Libya Ulusal Ordusu (LUO) Komutanı Mareşal Halife Hafter, Yunanistan’ın inşaat ve altyapı alanlarında uzman şirketlerini, Libya'nın çeşitli şehirlerinde ve bölgelerinde yürütülen kalkınma projelerine katılmaya çağırdı.

Pazar akşamı ülkenin doğusundaki Bingazi şehrinde Yunan Bakan Gerapetritis ile yaptığı görüşmede, iki ülke arasındaki ilişkilerin derinliğini ve bu ilişkilerin güçlendirilmesinin önemini vurgulayan Hafter, ortak çıkarları gözeterek, özellikle ekonomik, ticari ve kültürel alanlarda işbirliğini destekleme ve güçlendirme yollarını araştırdıklarını belirtti.

Öte yandan bugün Trablus'a giderek Başkanlık Konseyi ve geçici Ulusal Birlik Hükümeti (UBH) yetkilileriyle görüşecek olan Yunanistan Dışişleri Bakanı, Hafter ile düzensiz göç ve deniz yetki alanları konularının yanı sıra ikili iş birliğini de görüştüğünü söyledi.

Bakanlığın resmi internet sitesinde yayınlanan açıklamada “Libya ile bizi ortak kökler ve tarih birleştiriyor, ayrıca uluslararası hukuka bağlılığımız ve Akdeniz'in halkları için barış ve refah dolu bir bölge olması konusundaki taahhüdümüz de bizi birbirimize bağlıyor” ifadeleri yer aldı.

gtyu7ı8
TM'nin önceki oturumundan bir kare (TM Başkanlığı)

Bu çerçevede Libya ile olan ‘sakin ilişkilerini’ sürdürme taahhüdünde bulunan Gerapetritis, yakın gelecekte bu ilişkilerin ilerlemesi için somut sonuçlar elde edilmesini umduğunu belirtti.
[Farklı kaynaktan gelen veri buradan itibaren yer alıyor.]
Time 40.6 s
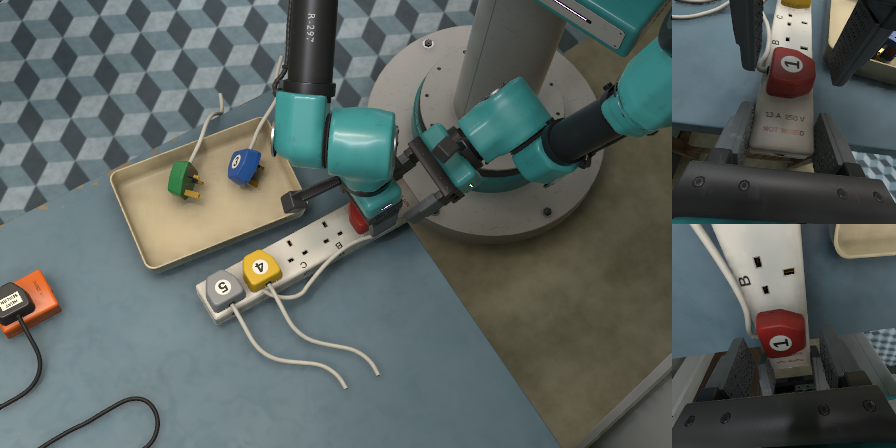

Deniz yetki alanlarının belirlenmesi

Yunanistan Dışişleri Bakanı'nın Libya’ya yaptığı ziyaret, Yunanistan'ın, Libya'nın münhasır ekonomik bölgesinin bir parçası olan Girit adasının güneyindeki ihtilaflı deniz bölgelerinde petrol ve gaz arama ruhsatları vermesine yanıt olarak Akile Salih başkanlığındaki TM'nin Libya ile Türkiye arasındaki deniz sınırlarının belirlenmesi anlaşmasını onaylamak üzere planlanan resmi oturumdan önce gerçekleşti.

Hafter ve TM tarafından desteklenen Usame Hammad liderliğindeki İstikrar Hükümeti Dışişleri Bakanlığı, Yunanistan makamlarının bu bölgelerde sondaj ihalesi açtığını duyurması üzerine geçtiğimiz pazar günü Bingazi'deki Yunanistan Konsolosu Agapios Kalognomis'i çağırarak sözlü protestosunu iletmişti.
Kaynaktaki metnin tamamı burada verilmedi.